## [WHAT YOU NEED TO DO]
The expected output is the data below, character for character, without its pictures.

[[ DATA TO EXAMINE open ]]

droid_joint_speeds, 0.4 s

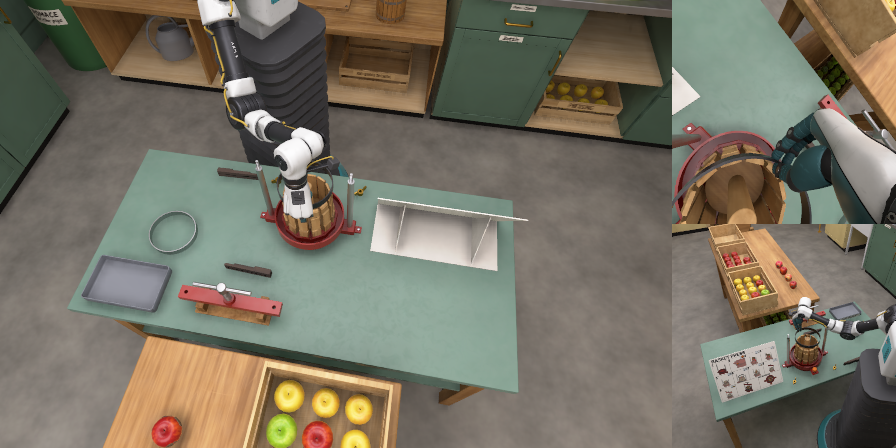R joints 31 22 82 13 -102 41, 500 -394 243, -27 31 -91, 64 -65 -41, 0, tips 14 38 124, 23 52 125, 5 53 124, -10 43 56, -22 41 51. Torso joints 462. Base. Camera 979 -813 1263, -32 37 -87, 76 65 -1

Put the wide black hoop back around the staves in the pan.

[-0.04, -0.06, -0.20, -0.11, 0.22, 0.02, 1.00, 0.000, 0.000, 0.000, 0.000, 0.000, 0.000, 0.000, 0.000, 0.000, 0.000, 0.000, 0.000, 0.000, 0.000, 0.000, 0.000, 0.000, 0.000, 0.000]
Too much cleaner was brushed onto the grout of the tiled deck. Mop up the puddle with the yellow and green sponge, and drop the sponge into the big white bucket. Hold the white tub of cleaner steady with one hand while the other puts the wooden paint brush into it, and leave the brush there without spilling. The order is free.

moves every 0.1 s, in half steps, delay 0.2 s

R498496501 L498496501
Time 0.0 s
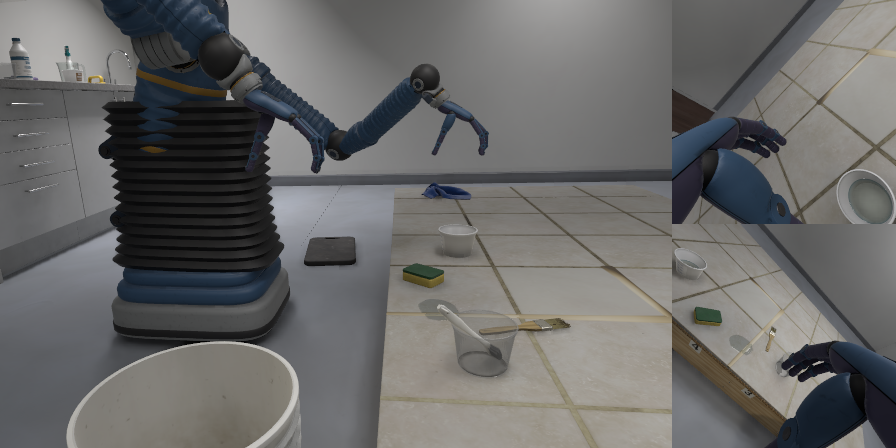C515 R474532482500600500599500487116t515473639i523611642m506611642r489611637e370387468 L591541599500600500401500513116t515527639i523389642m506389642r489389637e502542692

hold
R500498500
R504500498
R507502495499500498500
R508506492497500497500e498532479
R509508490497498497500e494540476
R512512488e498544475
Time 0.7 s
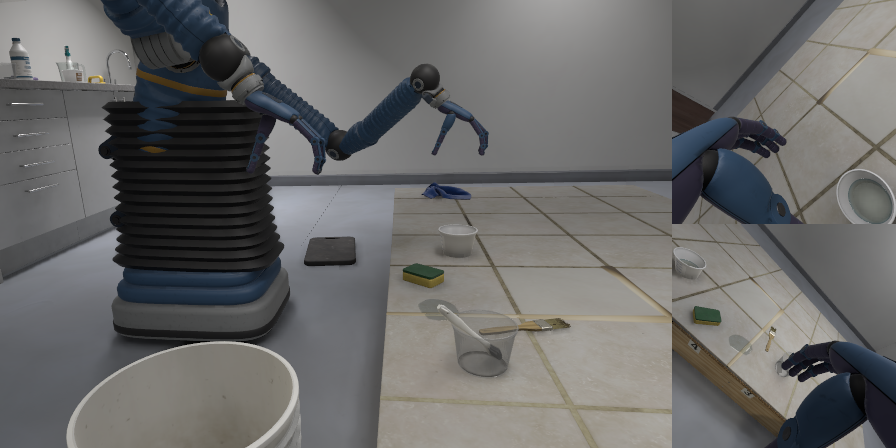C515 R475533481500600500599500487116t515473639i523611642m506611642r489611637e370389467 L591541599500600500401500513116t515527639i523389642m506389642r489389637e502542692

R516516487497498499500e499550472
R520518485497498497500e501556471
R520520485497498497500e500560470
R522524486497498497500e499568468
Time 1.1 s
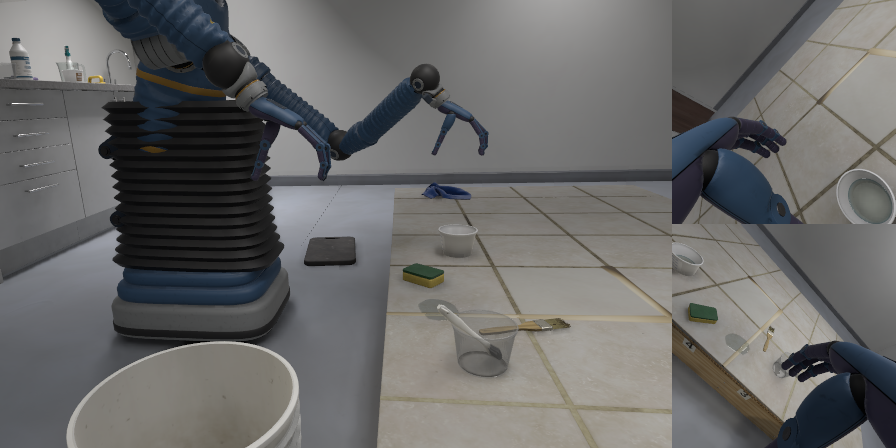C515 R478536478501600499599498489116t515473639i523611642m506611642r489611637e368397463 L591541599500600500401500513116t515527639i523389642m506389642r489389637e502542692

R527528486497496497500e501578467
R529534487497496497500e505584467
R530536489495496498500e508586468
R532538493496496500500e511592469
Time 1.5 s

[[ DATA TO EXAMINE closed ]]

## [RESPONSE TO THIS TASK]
droid_joint_speeds, 0.4 s

R joints 31 22 82 13 -102 41, 500 -394 243, -27 31 -91, 64 -65 -41, 0, tips 14 38 124, 23 52 125, 5 53 124, -10 43 56, -22 41 51. Torso joints 462. Base. Camera 979 -813 1263, -32 37 -87, 76 65 -1

Put the wide black hoop back around the staves in the pan.

[-0.04, -0.06, -0.20, -0.11, 0.22, 0.02, 1.00, 0.000, 0.000, 0.000, 0.000, 0.000, 0.000, 0.000, 0.000, 0.000, 0.000, 0.000, 0.000, 0.000, 0.000, 0.000, 0.000, 0.000, 0.000, 0.000]
Too much cleaner was brushed onto the grout of the tiled deck. Mop up the puddle with the yellow and green sponge, and drop the sponge into the big white bucket. Hold the white tub of cleaner steady with one hand while the other puts the wooden paint brush into it, and leave the brush there without spilling. The order is free.

moves every 0.1 s, in half steps, delay 0.2 s

R498496501 L498496501
Time 0.0 s
C515 R474532482500600500599500487116t515473639i523611642m506611642r489611637e370387468 L591541599500600500401500513116t515527639i523389642m506389642r489389637e502542692

hold
R500498500
R504500498
R507502495499500498500
R508506492497500497500e498532479
R509508490497498497500e494540476
R512512488e498544475
Time 0.7 s
C515 R475533481500600500599500487116t515473639i523611642m506611642r489611637e370389467 L591541599500600500401500513116t515527639i523389642m506389642r489389637e502542692

R516516487497498499500e499550472
R520518485497498497500e501556471
R520520485497498497500e500560470
R522524486497498497500e499568468
Time 1.1 s
C515 R478536478501600499599498489116t515473639i523611642m506611642r489611637e368397463 L591541599500600500401500513116t515527639i523389642m506389642r489389637e502542692

R527528486497496497500e501578467
R529534487497496497500e505584467
R530536489495496498500e508586468
R532538493496496500500e511592469
Time 1.5 s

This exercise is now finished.